Zweitens: Der Arabische Frühling war im Kern keine Demokratiebewegung. Die Idee einer „demokratischen Welle“ ist nach Meinung der Autoren eine von außen herangetragene Wunschvorstellung. Eine Demokratisierung hatte für die meisten Protestierenden keine Priorität; ihnen ging es um Gerechtigkeit, Freiheit und Würde. Zwar wurde der Sturz der Regime gefordert, aber in keinem einzigen Land die Einführung einer liberalen Parteiendemokratie. Dies habe auch damit zu tun, dass der Westen das Konzept einer solchen Demokratie immer wieder selektiv zur Durchsetzung seiner Interessen einsetzte. Die autoritären Regime hätten den Westen auch davon überzeugt, dass ihre Form der „gelenkten Demokratie“ die bessere Alternative zur Bedrohung durch den politischen Islam sei. Heute kann man von einem grundsätzlichen Scheitern von Demokratie in der arabischen Welt sprechen.

Drittens: Der Arabische Frühling war keine homogene Bewegung. Zwar gab es große Überschneidungen bei den Ursachen der Proteste und den Forderungen der Menschen, aber es existierten von Land zu Land – etwa zwischen Ägypten und den Golfmonarchien – erhebliche Unterschiede, vor allem beim Bildungsgefälle, der sozialen Schichtung, dem Grad der Urbanisierung und Industrialisierung sowie dem innerstaatlichen Wohlstandsgefälle. Aufgrund dieser Differenzen entwickelten sich ganz unterschiedliche Dynamiken aus Protest und Regime-Reaktion.

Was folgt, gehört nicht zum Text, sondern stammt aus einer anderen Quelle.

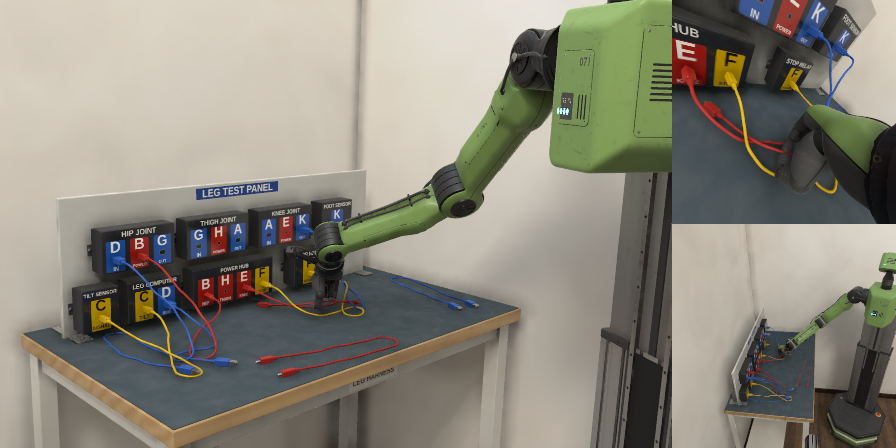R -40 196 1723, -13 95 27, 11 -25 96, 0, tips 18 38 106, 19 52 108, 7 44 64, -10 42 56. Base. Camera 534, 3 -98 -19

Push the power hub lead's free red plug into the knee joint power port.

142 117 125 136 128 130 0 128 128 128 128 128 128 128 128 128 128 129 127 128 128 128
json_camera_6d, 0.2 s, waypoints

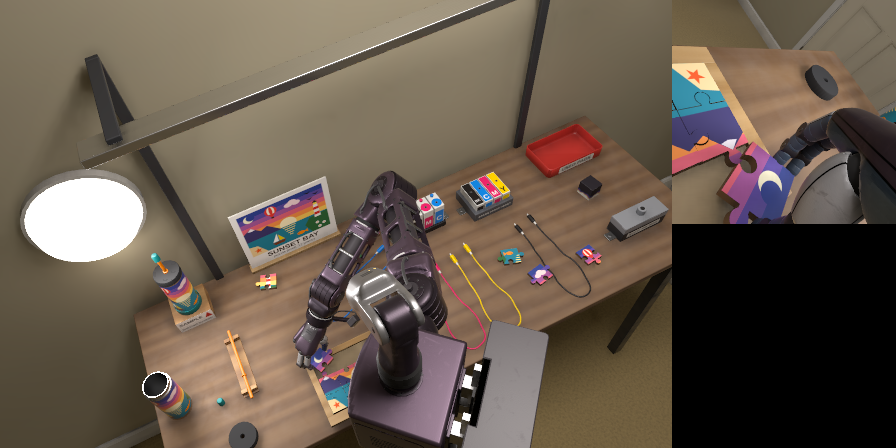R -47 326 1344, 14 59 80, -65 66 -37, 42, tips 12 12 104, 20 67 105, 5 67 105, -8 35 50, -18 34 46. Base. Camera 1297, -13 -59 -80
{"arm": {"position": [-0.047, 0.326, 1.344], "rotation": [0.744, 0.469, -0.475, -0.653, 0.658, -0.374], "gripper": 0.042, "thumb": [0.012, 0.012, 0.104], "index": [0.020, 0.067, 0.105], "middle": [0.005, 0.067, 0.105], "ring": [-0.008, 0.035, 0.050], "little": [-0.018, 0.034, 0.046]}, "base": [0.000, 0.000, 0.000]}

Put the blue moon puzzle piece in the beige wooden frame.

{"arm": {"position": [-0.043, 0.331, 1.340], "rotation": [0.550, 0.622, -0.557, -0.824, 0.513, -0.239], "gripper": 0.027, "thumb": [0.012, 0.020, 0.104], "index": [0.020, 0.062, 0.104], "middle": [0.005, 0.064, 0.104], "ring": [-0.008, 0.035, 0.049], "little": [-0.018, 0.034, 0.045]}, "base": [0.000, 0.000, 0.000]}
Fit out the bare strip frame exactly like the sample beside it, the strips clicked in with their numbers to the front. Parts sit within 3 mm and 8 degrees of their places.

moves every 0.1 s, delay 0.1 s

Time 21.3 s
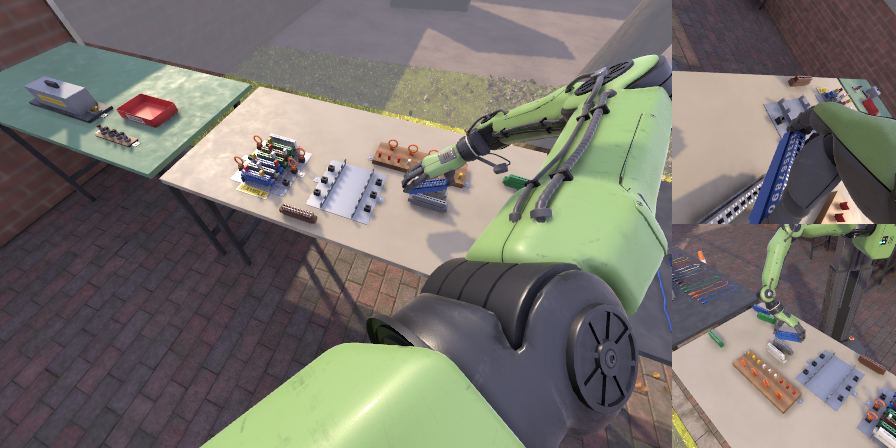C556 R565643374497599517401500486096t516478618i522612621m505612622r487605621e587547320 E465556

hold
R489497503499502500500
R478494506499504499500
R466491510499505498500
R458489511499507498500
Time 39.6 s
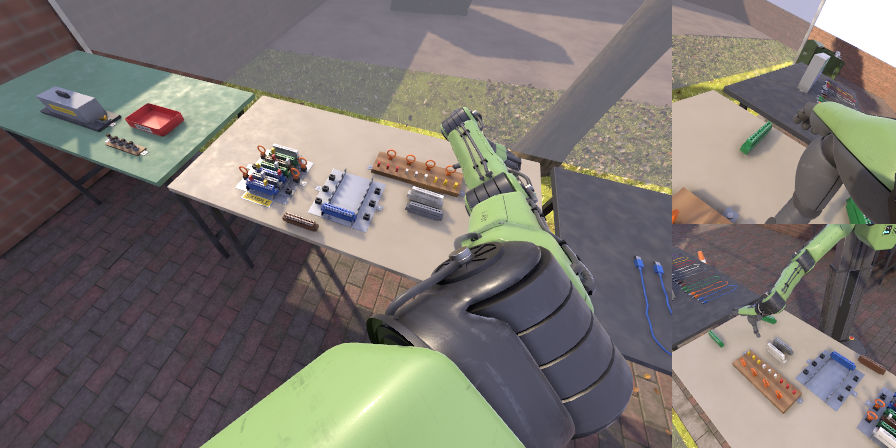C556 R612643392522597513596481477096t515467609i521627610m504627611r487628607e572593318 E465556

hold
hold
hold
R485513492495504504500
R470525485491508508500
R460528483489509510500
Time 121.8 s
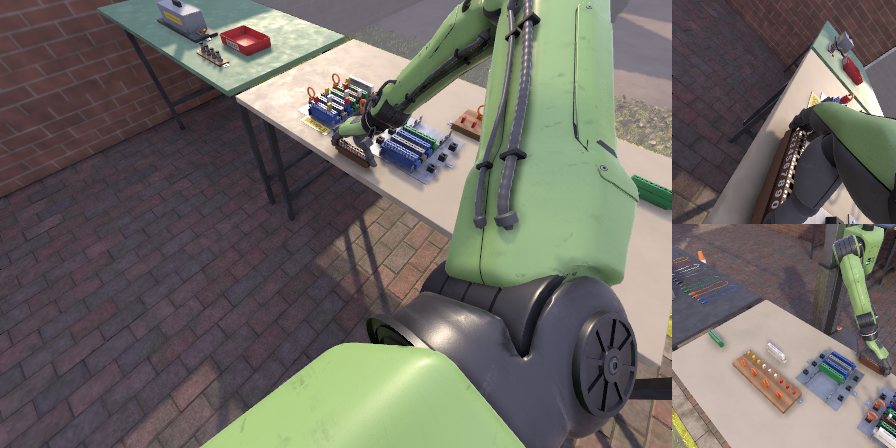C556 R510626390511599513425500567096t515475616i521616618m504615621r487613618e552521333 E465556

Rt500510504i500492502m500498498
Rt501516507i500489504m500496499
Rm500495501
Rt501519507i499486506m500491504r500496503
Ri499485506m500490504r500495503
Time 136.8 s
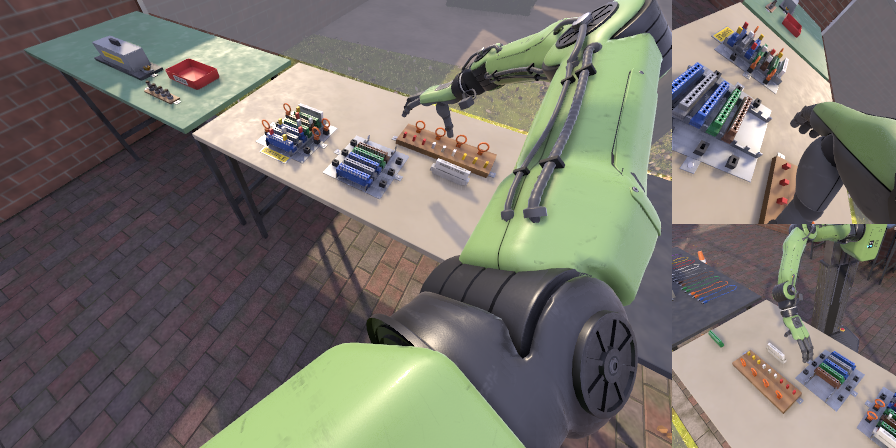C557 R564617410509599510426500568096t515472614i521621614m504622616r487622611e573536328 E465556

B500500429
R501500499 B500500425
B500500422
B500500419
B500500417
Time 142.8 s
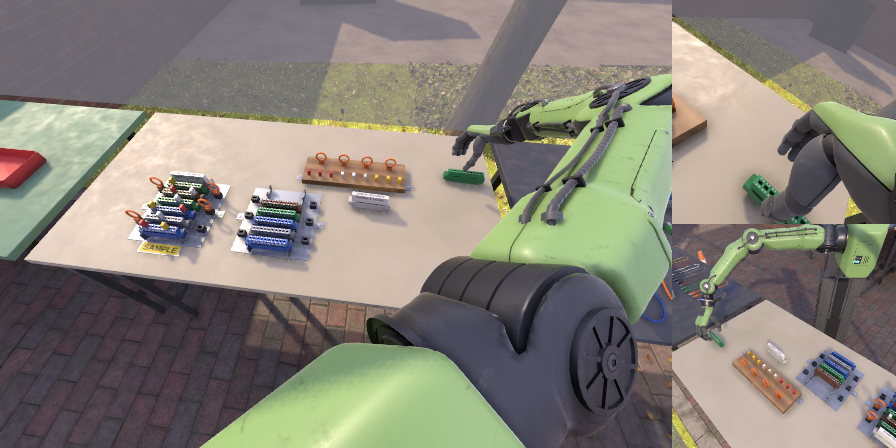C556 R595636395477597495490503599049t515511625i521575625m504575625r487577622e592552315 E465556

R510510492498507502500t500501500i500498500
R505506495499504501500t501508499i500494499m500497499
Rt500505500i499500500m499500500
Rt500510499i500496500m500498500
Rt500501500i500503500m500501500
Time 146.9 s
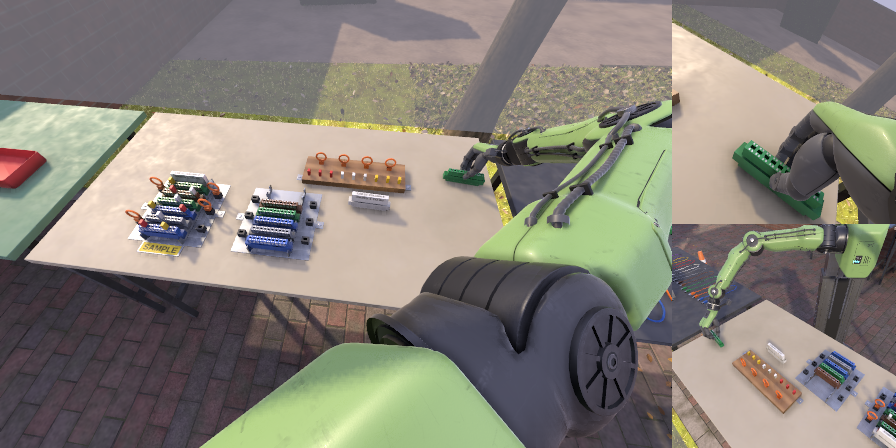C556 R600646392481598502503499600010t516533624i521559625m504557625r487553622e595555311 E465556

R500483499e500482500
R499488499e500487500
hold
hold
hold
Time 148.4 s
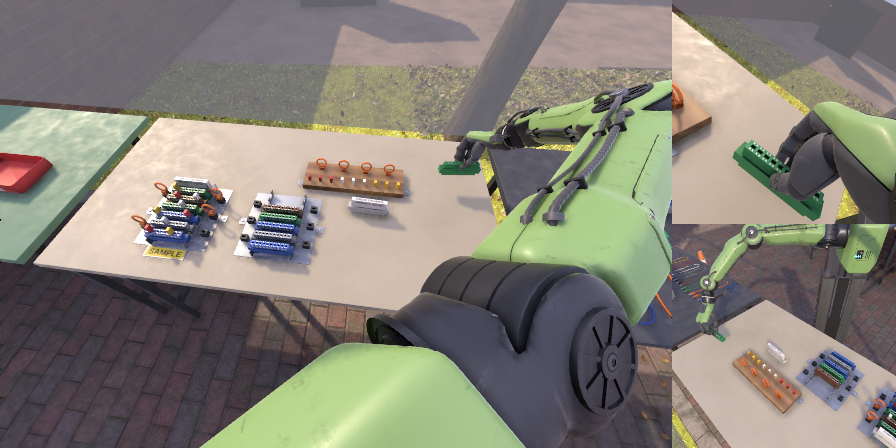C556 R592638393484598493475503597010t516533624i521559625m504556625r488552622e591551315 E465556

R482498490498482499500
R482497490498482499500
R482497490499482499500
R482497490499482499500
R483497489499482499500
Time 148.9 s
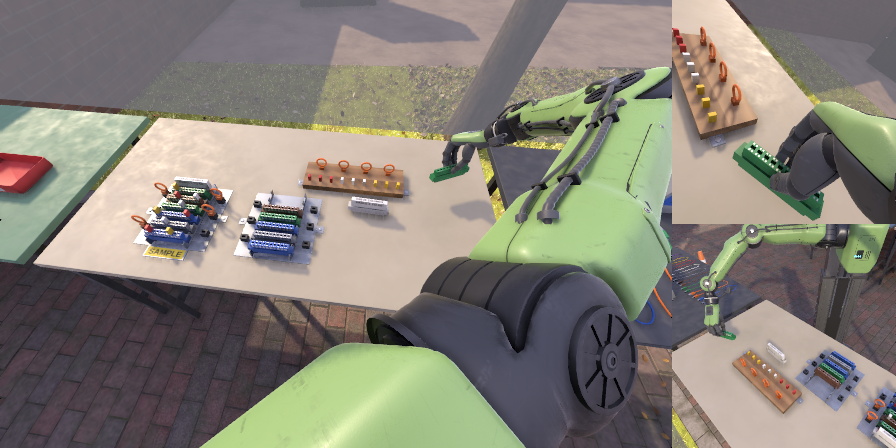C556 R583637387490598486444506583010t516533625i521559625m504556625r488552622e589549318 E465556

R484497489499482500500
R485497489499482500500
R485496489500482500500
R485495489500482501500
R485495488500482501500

Viertens: Es droht wohl kein „Islamischer Winter“. Nachdem die Imperien zurückgeschlagen haben und dschihadistische Gewaltakteure zur Offensive übergegangen sind, macht das Wort von einem solchen heraufziehenden Winter die Runde. Doch diese Sichtweise greife zu kurz. Die zunehmende Konfrontation zwischen Sunniten und Schiiten, Muslimbrüdern und Salafisten sowie die Ausrufung des IS-Kalifats hätten den politischen Islam vielmehr in eine schwere Identitätskrise gestürzt, meinen die Autoren der Giga-Studie.

In welche Richtung sich künftig moderate Islamisten entwickeln werden – zum Pluralismus oder zur Radikalität –, sei indes eine der größten Unsicherheiten für die Zukunft der Region.